Copy of the presentation should be submitted on a CD to be kept in the resident’s portfolio.

Advanced Education in General Dentistry Program Curriculum Review/Instructor Feedback Guide

Advanced Education in General Dentistry Program Curriculum Review/Instructor Feedback Guide

Example of How Objectives Are To Be Entered In The Curriculum Review Form

Evaluation of Root Canal Treatment Seminar Outline

Example of How Objectives Are To Be Entered In The Curriculum Review Form

Dr. El Fayez February 26, 1991

I. Learning Objectives: Each participant should analyze the factors that significantly influence prognosis following root canal therapy, and evaluation of criteria for success.

  1. Describe the consequences of over instrumentation and over filling in root canal therapy.
  2. Identify the clinical practices which contribute to a favorable prognosis.
  3. Defend the criteria for determining success or failure.
  4. Relate clinical and radiographic findings to healing and success.
  5. Explain the conclusion that radiographic interpretation is subjective in nature.

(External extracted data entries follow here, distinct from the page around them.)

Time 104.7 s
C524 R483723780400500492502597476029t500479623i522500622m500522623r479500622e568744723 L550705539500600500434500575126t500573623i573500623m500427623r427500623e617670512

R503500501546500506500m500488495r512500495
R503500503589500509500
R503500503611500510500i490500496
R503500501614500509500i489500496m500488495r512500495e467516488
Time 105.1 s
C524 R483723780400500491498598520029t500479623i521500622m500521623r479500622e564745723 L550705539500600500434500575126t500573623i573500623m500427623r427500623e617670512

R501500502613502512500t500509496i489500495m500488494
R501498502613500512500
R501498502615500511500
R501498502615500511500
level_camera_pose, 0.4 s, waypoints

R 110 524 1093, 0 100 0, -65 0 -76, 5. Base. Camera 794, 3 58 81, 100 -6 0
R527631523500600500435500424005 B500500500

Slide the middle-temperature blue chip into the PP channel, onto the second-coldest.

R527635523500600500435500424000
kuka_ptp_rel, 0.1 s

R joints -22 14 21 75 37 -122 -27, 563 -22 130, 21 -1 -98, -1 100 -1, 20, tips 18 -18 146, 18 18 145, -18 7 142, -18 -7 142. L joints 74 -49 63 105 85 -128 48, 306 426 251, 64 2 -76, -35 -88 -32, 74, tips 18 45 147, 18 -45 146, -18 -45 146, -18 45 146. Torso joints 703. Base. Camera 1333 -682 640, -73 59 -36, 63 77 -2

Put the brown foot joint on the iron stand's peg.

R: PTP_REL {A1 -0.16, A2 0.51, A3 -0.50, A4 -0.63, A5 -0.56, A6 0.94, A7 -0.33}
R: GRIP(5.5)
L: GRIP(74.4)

II. Comments/Critique (main points):

  1. Factors that significantly influence prognosis following root canal therapy
    1. Endodontic “Triad”.
    2. Local factors influencing healing.
    3. Systemic factors influencing healing.
  2. Criteria for success
    1. Radiographic
    2. Clinical
    3. Types of regeneration
  3. Factors influencing success or failure
  4. Causes for failure
    1. Indications
    2. Causes
  5. My criteria for success
    1. Absence of pain or swelling
    2. Disappearance of a sinus tract
    3. No loss of function
    4. No evidence of tissue destruction
    5. Roentographic evidence of an eliminated or arrested area of rarefaction after a post-treatment interval of 6 months to 2 years.